Einordnung der Goldenen Bilanzregel in die Finanzierungslehre

In der geschäftlichen Praxis spielen verschiedene Facetten der Finanzierungslehre eine wichtige Rolle. Diese lernen Sie im Folgenden kennen:

Goldene Bilanzregel vs. Silberne Bilanzregel

Die Goldene Bilanzregel besagt, dass sämtliche Investitionen in Anlagevermögen über das Eigenkapital finanzierbar sein müssen. In der Goldenen Bilanzregel entspricht das dem Deckungsgrad I. Das ist in der Praxis absolut unüblich.

In der Regel finanzieren Unternehmen Anschaffungen über eine Kombination aus eigenem Vermögen und langfristigem Fremdkapital wie beispielsweise Darlehen. Dieses Vorgehen wird als Deckungsgrad II oder als Silberne Bilanzregel bezeichnet.

Was ist die Goldene Finanzierungsregel?

Die Goldene Finanzierungsregel wird auch als Goldene Bankregel bezeichnet. Sie besagt lediglich, dass eine Fristenkongruenz zwischen Aktiva und Passiva in der Bilanz bestehen muss.

Im Unterschied zur Goldenen Bilanzregel ist es bei dieser Betrachtungsweise allerdings unerheblich, woher das Kapital zur Finanzierung stammt.
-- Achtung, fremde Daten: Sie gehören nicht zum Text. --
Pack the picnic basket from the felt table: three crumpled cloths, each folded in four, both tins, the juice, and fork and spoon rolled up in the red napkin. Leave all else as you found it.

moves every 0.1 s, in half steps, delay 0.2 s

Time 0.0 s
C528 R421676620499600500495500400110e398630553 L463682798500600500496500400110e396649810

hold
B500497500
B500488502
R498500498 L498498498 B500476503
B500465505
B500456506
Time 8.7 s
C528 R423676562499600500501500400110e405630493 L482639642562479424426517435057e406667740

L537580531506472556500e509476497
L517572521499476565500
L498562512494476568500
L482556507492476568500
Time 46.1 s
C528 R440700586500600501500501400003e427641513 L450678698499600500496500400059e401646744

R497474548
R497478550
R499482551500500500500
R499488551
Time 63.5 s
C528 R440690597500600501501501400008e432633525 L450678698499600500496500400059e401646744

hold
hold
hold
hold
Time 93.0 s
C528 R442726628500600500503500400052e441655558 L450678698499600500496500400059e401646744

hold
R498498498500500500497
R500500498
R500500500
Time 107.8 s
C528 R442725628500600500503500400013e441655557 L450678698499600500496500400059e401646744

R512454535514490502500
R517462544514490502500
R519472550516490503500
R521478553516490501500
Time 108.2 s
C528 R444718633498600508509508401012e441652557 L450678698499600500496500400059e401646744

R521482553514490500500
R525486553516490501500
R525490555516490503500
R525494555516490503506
Das besagen die Liquiditätsregeln

Die Liquiditätsregeln sind eine Gruppe von drei großen Finanzierungsregeln. Ihnen ist die Goldene Bilanzregel zuzuordnen. Sie sollen sicherstellen, dass ein Unternehmen immer zahlungsfähig bleibt. Das wird in der Regel über eine Optimierung des Cashflows erreicht.

Vertikale Proportionalitätsregeln

Diese Regeln untersuchen das Verhältnis von Eigenkapital zu Fremdkapital und orientieren sich somit an der Passivseite der Bilanz.

Horizontale Proportionalitätsregeln

Die horizontalen Proportionalitätsregeln bilden das Verhältnis von Aktiva zu Passiva in der Bilanz ab.

Goldene Bilanzregel: Ein Beispiel

Für alle Deckungsgrade gilt: Wenn das Ergebnis der Rechnung ≥ 1 ist, macht ein Unternehmen alles richtig. Die folgenden Beispiele zeigen, wie bei der Berechnung vorzugehen ist.

1. Deckungsgrad I

Um den Deckungsgrad I zu erreichen, muss ein Unternehmen Anschaffungen über das Eigenkapital stemmen können. Die hierzu gehörige Rechnung lautet: 

Eigenkapital / Anlagevermögen = Deckungsgrad

Wenn ein Unternehmen für die Fertigung einen Roboter anschafft, der die digitale Transformation vorantreiben und die Automatisierung einzelner Prozesse ermöglichen soll, muss Geld zur Finanzierung davon bereitstehen.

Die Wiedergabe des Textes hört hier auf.